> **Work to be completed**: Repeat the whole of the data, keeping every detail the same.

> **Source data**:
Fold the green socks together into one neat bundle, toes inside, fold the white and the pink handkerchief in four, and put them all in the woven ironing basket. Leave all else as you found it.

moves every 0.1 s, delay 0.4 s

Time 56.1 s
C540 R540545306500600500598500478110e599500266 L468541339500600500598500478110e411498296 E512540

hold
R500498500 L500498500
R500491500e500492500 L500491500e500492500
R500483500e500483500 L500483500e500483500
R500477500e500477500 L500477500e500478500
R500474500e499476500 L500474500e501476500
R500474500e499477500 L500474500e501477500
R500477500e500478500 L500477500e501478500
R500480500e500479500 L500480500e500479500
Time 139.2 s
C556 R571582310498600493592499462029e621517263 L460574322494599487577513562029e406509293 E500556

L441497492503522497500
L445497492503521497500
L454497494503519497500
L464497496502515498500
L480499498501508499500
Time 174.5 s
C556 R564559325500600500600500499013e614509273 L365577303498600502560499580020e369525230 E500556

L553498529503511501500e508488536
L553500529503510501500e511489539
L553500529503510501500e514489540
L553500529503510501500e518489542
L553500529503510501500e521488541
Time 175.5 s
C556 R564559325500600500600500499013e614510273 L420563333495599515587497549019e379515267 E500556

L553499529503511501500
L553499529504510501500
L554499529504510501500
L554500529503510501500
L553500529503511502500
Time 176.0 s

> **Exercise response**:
Fold the green socks together into one neat bundle, toes inside, fold the white and the pink handkerchief in four, and put them all in the woven ironing basket. Leave all else as you found it.

moves every 0.1 s, delay 0.4 s

Time 56.1 s
C540 R540545306500600500598500478110e599500266 L468541339500600500598500478110e411498296 E512540

hold
R500498500 L500498500
R500491500e500492500 L500491500e500492500
R500483500e500483500 L500483500e500483500
R500477500e500477500 L500477500e500478500
R500474500e499476500 L500474500e501476500
R500474500e499477500 L500474500e501477500
R500477500e500478500 L500477500e501478500
R500480500e500479500 L500480500e500479500
Time 139.2 s
C556 R571582310498600493592499462029e621517263 L460574322494599487577513562029e406509293 E500556

L441497492503522497500
L445497492503521497500
L454497494503519497500
L464497496502515498500
L480499498501508499500
Time 174.5 s
C556 R564559325500600500600500499013e614509273 L365577303498600502560499580020e369525230 E500556

L553498529503511501500e508488536
L553500529503510501500e511489539
L553500529503510501500e514489540
L553500529503510501500e518489542
L553500529503510501500e521488541
Time 175.5 s
C556 R564559325500600500600500499013e614510273 L420563333495599515587497549019e379515267 E500556

L553499529503511501500
L553499529504510501500
L554499529504510501500
L554500529503510501500
L553500529503511502500
Time 176.0 s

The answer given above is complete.